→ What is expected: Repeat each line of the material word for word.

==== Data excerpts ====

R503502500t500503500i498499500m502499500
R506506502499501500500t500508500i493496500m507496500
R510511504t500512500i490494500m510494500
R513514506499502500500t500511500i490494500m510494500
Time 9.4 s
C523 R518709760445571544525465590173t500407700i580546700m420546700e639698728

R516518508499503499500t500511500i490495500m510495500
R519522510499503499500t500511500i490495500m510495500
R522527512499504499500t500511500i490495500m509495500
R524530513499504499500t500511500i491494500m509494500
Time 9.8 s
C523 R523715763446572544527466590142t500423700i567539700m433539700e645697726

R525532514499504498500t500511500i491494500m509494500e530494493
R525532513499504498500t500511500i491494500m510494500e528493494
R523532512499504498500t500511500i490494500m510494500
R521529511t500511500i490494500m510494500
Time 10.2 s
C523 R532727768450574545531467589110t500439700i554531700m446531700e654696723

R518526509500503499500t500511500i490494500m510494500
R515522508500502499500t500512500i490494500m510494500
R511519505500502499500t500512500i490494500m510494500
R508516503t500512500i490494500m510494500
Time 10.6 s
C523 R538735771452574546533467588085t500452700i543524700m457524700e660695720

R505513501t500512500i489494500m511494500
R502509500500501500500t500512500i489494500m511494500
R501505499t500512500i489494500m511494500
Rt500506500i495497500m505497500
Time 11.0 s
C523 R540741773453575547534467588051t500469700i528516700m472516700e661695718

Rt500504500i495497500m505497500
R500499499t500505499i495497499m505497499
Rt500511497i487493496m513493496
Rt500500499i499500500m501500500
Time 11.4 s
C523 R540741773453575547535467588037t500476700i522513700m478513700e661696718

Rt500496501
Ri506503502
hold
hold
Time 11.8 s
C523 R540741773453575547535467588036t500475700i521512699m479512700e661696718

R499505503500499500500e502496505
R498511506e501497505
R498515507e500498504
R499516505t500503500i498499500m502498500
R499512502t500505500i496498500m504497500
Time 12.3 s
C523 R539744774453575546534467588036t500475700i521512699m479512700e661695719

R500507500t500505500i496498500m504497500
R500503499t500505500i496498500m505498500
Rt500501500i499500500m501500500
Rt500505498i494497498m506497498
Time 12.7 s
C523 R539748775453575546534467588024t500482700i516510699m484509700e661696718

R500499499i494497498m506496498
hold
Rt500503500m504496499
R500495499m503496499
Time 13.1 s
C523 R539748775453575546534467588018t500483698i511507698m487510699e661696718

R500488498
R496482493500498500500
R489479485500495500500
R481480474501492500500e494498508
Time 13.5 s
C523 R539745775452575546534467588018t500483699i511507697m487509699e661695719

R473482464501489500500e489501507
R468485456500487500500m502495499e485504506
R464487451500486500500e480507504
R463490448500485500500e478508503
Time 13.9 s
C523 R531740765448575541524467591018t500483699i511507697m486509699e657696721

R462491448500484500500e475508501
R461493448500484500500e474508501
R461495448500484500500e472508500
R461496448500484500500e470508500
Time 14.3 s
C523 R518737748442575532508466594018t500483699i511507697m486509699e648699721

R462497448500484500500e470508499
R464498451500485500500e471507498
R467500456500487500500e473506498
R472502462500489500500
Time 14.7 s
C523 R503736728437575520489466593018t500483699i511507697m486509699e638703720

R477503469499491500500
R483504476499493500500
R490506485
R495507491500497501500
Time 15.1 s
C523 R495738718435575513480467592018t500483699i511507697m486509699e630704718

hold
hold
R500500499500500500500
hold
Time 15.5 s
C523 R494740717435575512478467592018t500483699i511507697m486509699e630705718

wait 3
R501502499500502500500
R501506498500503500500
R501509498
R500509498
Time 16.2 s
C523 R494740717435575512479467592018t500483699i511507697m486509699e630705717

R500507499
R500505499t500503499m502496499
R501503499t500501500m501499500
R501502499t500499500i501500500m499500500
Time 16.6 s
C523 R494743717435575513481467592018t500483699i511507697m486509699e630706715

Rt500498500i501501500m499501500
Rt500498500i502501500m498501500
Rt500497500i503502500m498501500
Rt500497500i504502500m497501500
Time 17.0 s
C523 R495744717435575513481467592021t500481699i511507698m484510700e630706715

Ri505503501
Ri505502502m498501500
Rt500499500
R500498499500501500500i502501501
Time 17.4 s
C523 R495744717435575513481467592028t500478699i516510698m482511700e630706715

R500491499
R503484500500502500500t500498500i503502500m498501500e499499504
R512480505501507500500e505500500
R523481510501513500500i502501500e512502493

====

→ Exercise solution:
R503502500t500503500i498499500m502499500
R506506502499501500500t500508500i493496500m507496500
R510511504t500512500i490494500m510494500
R513514506499502500500t500511500i490494500m510494500
Time 9.4 s
C523 R518709760445571544525465590173t500407700i580546700m420546700e639698728

R516518508499503499500t500511500i490495500m510495500
R519522510499503499500t500511500i490495500m510495500
R522527512499504499500t500511500i490495500m509495500
R524530513499504499500t500511500i491494500m509494500
Time 9.8 s
C523 R523715763446572544527466590142t500423700i567539700m433539700e645697726

R525532514499504498500t500511500i491494500m509494500e530494493
R525532513499504498500t500511500i491494500m510494500e528493494
R523532512499504498500t500511500i490494500m510494500
R521529511t500511500i490494500m510494500
Time 10.2 s
C523 R532727768450574545531467589110t500439700i554531700m446531700e654696723

R518526509500503499500t500511500i490494500m510494500
R515522508500502499500t500512500i490494500m510494500
R511519505500502499500t500512500i490494500m510494500
R508516503t500512500i490494500m510494500
Time 10.6 s
C523 R538735771452574546533467588085t500452700i543524700m457524700e660695720

R505513501t500512500i489494500m511494500
R502509500500501500500t500512500i489494500m511494500
R501505499t500512500i489494500m511494500
Rt500506500i495497500m505497500
Time 11.0 s
C523 R540741773453575547534467588051t500469700i528516700m472516700e661695718

Rt500504500i495497500m505497500
R500499499t500505499i495497499m505497499
Rt500511497i487493496m513493496
Rt500500499i499500500m501500500
Time 11.4 s
C523 R540741773453575547535467588037t500476700i522513700m478513700e661696718

Rt500496501
Ri506503502
hold
hold
Time 11.8 s
C523 R540741773453575547535467588036t500475700i521512699m479512700e661696718

R499505503500499500500e502496505
R498511506e501497505
R498515507e500498504
R499516505t500503500i498499500m502498500
R499512502t500505500i496498500m504497500
Time 12.3 s
C523 R539744774453575546534467588036t500475700i521512699m479512700e661695719

R500507500t500505500i496498500m504497500
R500503499t500505500i496498500m505498500
Rt500501500i499500500m501500500
Rt500505498i494497498m506497498
Time 12.7 s
C523 R539748775453575546534467588024t500482700i516510699m484509700e661696718

R500499499i494497498m506496498
hold
Rt500503500m504496499
R500495499m503496499
Time 13.1 s
C523 R539748775453575546534467588018t500483698i511507698m487510699e661696718

R500488498
R496482493500498500500
R489479485500495500500
R481480474501492500500e494498508
Time 13.5 s
C523 R539745775452575546534467588018t500483699i511507697m487509699e661695719

R473482464501489500500e489501507
R468485456500487500500m502495499e485504506
R464487451500486500500e480507504
R463490448500485500500e478508503
Time 13.9 s
C523 R531740765448575541524467591018t500483699i511507697m486509699e657696721

R462491448500484500500e475508501
R461493448500484500500e474508501
R461495448500484500500e472508500
R461496448500484500500e470508500
Time 14.3 s
C523 R518737748442575532508466594018t500483699i511507697m486509699e648699721

R462497448500484500500e470508499
R464498451500485500500e471507498
R467500456500487500500e473506498
R472502462500489500500
Time 14.7 s
C523 R503736728437575520489466593018t500483699i511507697m486509699e638703720

R477503469499491500500
R483504476499493500500
R490506485
R495507491500497501500
Time 15.1 s
C523 R495738718435575513480467592018t500483699i511507697m486509699e630704718

hold
hold
R500500499500500500500
hold
Time 15.5 s
C523 R494740717435575512478467592018t500483699i511507697m486509699e630705718

wait 3
R501502499500502500500
R501506498500503500500
R501509498
R500509498
Time 16.2 s
C523 R494740717435575512479467592018t500483699i511507697m486509699e630705717

R500507499
R500505499t500503499m502496499
R501503499t500501500m501499500
R501502499t500499500i501500500m499500500
Time 16.6 s
C523 R494743717435575513481467592018t500483699i511507697m486509699e630706715

Rt500498500i501501500m499501500
Rt500498500i502501500m498501500
Rt500497500i503502500m498501500
Rt500497500i504502500m497501500
Time 17.0 s
C523 R495744717435575513481467592021t500481699i511507698m484510700e630706715

Ri505503501
Ri505502502m498501500
Rt500499500
R500498499500501500500i502501501
Time 17.4 s
C523 R495744717435575513481467592028t500478699i516510698m482511700e630706715

R500491499
R503484500500502500500t500498500i503502500m498501500e499499504
R512480505501507500500e505500500
R523481510501513500500i502501500e512502493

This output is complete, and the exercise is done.